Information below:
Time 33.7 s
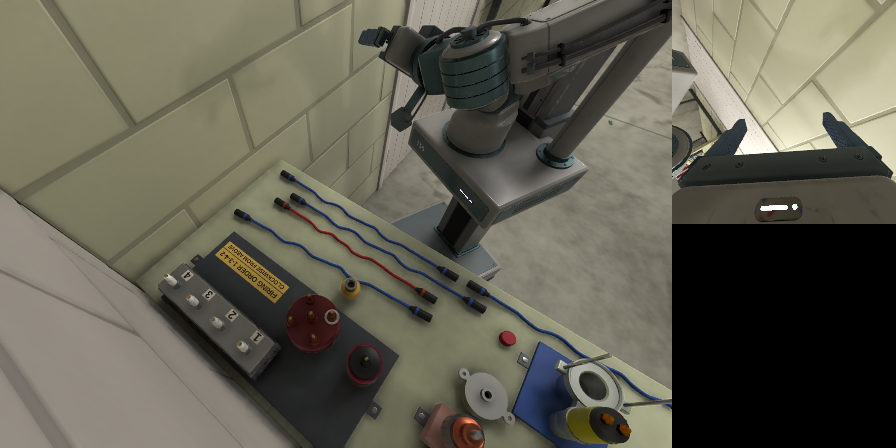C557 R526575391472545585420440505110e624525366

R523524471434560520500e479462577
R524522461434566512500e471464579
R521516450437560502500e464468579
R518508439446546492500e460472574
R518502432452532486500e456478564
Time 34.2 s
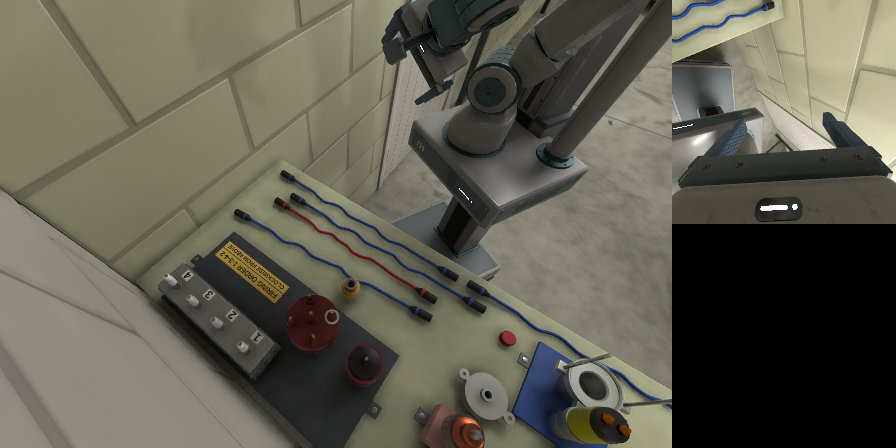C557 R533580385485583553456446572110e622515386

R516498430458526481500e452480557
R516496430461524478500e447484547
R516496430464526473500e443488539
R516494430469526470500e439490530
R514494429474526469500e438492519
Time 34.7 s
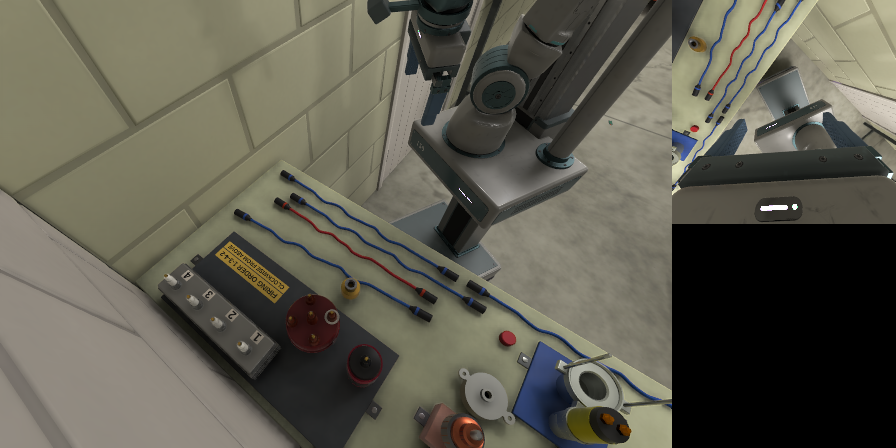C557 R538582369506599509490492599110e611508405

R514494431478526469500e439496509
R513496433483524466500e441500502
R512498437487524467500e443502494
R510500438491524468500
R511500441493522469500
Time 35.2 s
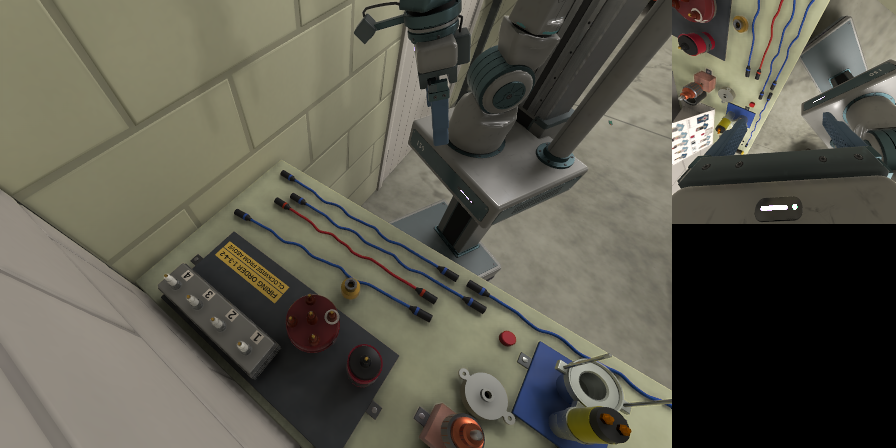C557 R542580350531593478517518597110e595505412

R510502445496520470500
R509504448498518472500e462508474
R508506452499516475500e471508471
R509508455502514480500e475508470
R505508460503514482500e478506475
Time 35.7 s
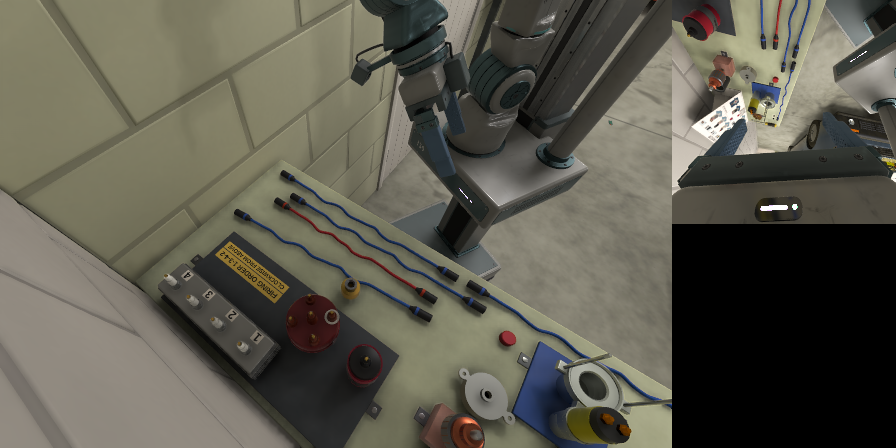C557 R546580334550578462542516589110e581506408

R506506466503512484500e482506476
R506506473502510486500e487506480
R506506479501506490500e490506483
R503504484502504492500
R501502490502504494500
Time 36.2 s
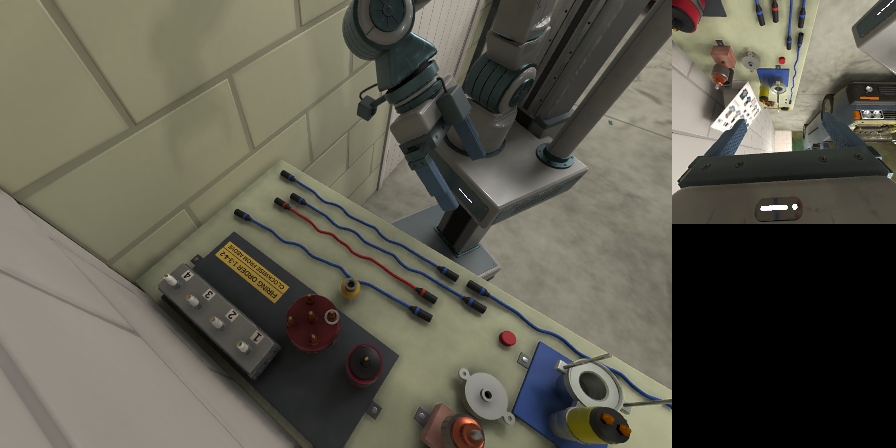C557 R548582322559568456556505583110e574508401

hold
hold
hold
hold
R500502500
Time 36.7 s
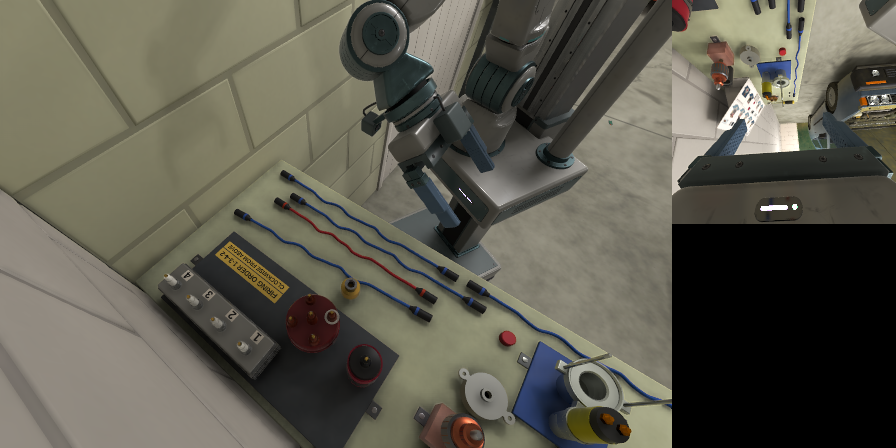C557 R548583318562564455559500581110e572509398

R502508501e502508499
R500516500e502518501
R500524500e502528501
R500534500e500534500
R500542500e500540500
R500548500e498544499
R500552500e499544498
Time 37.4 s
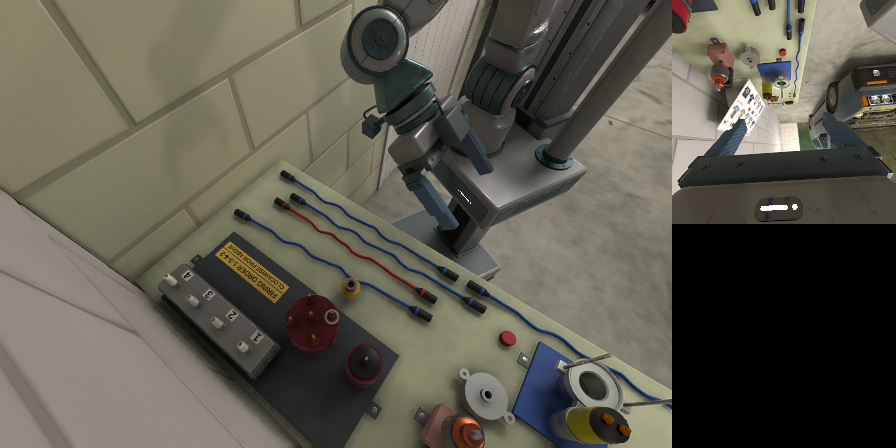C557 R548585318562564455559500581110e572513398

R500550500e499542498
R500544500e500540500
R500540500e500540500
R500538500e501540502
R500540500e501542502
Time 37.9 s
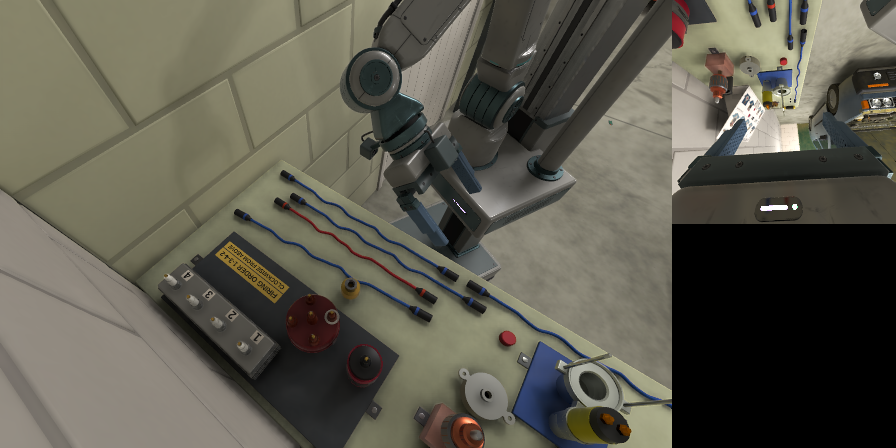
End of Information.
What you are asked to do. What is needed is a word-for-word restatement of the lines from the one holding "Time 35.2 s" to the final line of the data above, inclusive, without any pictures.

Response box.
Time 35.2 s
C557 R542580350531593478517518597110e595505412

R510502445496520470500
R509504448498518472500e462508474
R508506452499516475500e471508471
R509508455502514480500e475508470
R505508460503514482500e478506475
Time 35.7 s
C557 R546580334550578462542516589110e581506408

R506506466503512484500e482506476
R506506473502510486500e487506480
R506506479501506490500e490506483
R503504484502504492500
R501502490502504494500
Time 36.2 s
C557 R548582322559568456556505583110e574508401

hold
hold
hold
hold
R500502500
Time 36.7 s
C557 R548583318562564455559500581110e572509398

R502508501e502508499
R500516500e502518501
R500524500e502528501
R500534500e500534500
R500542500e500540500
R500548500e498544499
R500552500e499544498
Time 37.4 s
C557 R548585318562564455559500581110e572513398

R500550500e499542498
R500544500e500540500
R500540500e500540500
R500538500e501540502
R500540500e501542502
Time 37.9 s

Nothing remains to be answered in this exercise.